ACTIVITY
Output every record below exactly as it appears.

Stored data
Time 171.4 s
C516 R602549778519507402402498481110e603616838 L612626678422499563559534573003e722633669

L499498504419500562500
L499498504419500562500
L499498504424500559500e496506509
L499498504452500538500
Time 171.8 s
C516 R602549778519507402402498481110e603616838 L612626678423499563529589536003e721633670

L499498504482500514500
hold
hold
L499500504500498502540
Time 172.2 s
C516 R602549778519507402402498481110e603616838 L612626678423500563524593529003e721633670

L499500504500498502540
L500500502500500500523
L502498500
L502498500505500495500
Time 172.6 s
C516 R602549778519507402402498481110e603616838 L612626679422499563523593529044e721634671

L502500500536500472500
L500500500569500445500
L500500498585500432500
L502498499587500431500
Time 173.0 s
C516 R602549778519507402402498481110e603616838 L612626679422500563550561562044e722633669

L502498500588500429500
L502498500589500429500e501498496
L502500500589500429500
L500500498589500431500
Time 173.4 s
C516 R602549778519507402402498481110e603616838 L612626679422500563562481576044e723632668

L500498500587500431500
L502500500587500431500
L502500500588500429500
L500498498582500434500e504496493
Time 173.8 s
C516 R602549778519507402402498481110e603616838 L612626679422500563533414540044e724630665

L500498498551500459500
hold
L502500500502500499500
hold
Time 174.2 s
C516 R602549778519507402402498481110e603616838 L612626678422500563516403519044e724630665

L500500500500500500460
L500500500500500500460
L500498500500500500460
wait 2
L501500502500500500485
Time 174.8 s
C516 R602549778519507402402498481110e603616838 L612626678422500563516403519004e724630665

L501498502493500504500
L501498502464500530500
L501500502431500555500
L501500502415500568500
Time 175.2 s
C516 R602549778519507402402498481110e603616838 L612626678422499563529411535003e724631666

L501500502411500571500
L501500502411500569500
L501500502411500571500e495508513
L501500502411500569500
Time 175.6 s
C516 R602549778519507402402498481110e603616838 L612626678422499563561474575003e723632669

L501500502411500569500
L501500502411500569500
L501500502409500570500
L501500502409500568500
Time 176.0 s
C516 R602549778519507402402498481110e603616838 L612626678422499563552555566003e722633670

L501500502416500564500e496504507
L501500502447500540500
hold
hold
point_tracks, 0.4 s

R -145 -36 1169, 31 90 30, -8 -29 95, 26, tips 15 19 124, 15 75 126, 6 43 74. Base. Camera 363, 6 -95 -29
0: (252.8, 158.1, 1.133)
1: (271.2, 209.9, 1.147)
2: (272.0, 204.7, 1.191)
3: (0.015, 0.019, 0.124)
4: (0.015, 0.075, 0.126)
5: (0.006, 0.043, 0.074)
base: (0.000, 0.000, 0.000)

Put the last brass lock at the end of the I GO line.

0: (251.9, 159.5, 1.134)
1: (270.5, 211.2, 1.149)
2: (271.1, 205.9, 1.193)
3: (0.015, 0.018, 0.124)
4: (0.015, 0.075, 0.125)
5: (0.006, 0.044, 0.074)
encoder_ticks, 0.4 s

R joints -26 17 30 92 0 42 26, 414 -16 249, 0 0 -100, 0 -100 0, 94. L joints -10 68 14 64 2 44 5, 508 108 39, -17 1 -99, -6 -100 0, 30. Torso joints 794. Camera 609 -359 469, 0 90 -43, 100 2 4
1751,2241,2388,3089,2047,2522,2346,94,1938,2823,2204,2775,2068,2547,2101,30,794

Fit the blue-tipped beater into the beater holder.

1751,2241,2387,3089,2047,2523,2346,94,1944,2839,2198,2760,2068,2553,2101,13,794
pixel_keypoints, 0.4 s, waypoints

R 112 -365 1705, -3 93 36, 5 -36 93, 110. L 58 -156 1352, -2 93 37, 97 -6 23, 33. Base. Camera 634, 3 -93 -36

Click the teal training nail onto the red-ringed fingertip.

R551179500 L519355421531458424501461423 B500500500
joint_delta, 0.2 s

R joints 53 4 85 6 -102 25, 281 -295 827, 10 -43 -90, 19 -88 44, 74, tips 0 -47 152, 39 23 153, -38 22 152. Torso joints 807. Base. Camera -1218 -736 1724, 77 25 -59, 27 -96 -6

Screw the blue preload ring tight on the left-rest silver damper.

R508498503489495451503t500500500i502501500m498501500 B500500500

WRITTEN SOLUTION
Time 171.4 s
C516 R602549778519507402402498481110e603616838 L612626678422499563559534573003e722633669

L499498504419500562500
L499498504419500562500
L499498504424500559500e496506509
L499498504452500538500
Time 171.8 s
C516 R602549778519507402402498481110e603616838 L612626678423499563529589536003e721633670

L499498504482500514500
hold
hold
L499500504500498502540
Time 172.2 s
C516 R602549778519507402402498481110e603616838 L612626678423500563524593529003e721633670

L499500504500498502540
L500500502500500500523
L502498500
L502498500505500495500
Time 172.6 s
C516 R602549778519507402402498481110e603616838 L612626679422499563523593529044e721634671

L502500500536500472500
L500500500569500445500
L500500498585500432500
L502498499587500431500
Time 173.0 s
C516 R602549778519507402402498481110e603616838 L612626679422500563550561562044e722633669

L502498500588500429500
L502498500589500429500e501498496
L502500500589500429500
L500500498589500431500
Time 173.4 s
C516 R602549778519507402402498481110e603616838 L612626679422500563562481576044e723632668

L500498500587500431500
L502500500587500431500
L502500500588500429500
L500498498582500434500e504496493
Time 173.8 s
C516 R602549778519507402402498481110e603616838 L612626679422500563533414540044e724630665

L500498498551500459500
hold
L502500500502500499500
hold
Time 174.2 s
C516 R602549778519507402402498481110e603616838 L612626678422500563516403519044e724630665

L500500500500500500460
L500500500500500500460
L500498500500500500460
wait 2
L501500502500500500485
Time 174.8 s
C516 R602549778519507402402498481110e603616838 L612626678422500563516403519004e724630665

L501498502493500504500
L501498502464500530500
L501500502431500555500
L501500502415500568500
Time 175.2 s
C516 R602549778519507402402498481110e603616838 L612626678422499563529411535003e724631666

L501500502411500571500
L501500502411500569500
L501500502411500571500e495508513
L501500502411500569500
Time 175.6 s
C516 R602549778519507402402498481110e603616838 L612626678422499563561474575003e723632669

L501500502411500569500
L501500502411500569500
L501500502409500570500
L501500502409500568500
Time 176.0 s
C516 R602549778519507402402498481110e603616838 L612626678422499563552555566003e722633670

L501500502416500564500e496504507
L501500502447500540500
hold
hold
point_tracks, 0.4 s

R -145 -36 1169, 31 90 30, -8 -29 95, 26, tips 15 19 124, 15 75 126, 6 43 74. Base. Camera 363, 6 -95 -29
0: (252.8, 158.1, 1.133)
1: (271.2, 209.9, 1.147)
2: (272.0, 204.7, 1.191)
3: (0.015, 0.019, 0.124)
4: (0.015, 0.075, 0.126)
5: (0.006, 0.043, 0.074)
base: (0.000, 0.000, 0.000)

Put the last brass lock at the end of the I GO line.

0: (251.9, 159.5, 1.134)
1: (270.5, 211.2, 1.149)
2: (271.1, 205.9, 1.193)
3: (0.015, 0.018, 0.124)
4: (0.015, 0.075, 0.125)
5: (0.006, 0.044, 0.074)
encoder_ticks, 0.4 s

R joints -26 17 30 92 0 42 26, 414 -16 249, 0 0 -100, 0 -100 0, 94. L joints -10 68 14 64 2 44 5, 508 108 39, -17 1 -99, -6 -100 0, 30. Torso joints 794. Camera 609 -359 469, 0 90 -43, 100 2 4
1751,2241,2388,3089,2047,2522,2346,94,1938,2823,2204,2775,2068,2547,2101,30,794

Fit the blue-tipped beater into the beater holder.

1751,2241,2387,3089,2047,2523,2346,94,1944,2839,2198,2760,2068,2553,2101,13,794
pixel_keypoints, 0.4 s, waypoints

R 112 -365 1705, -3 93 36, 5 -36 93, 110. L 58 -156 1352, -2 93 37, 97 -6 23, 33. Base. Camera 634, 3 -93 -36

Click the teal training nail onto the red-ringed fingertip.

R551179500 L519355421531458424501461423 B500500500
joint_delta, 0.2 s

R joints 53 4 85 6 -102 25, 281 -295 827, 10 -43 -90, 19 -88 44, 74, tips 0 -47 152, 39 23 153, -38 22 152. Torso joints 807. Base. Camera -1218 -736 1724, 77 25 -59, 27 -96 -6

Screw the blue preload ring tight on the left-rest silver damper.

R508498503489495451503t500500500i502501500m498501500 B500500500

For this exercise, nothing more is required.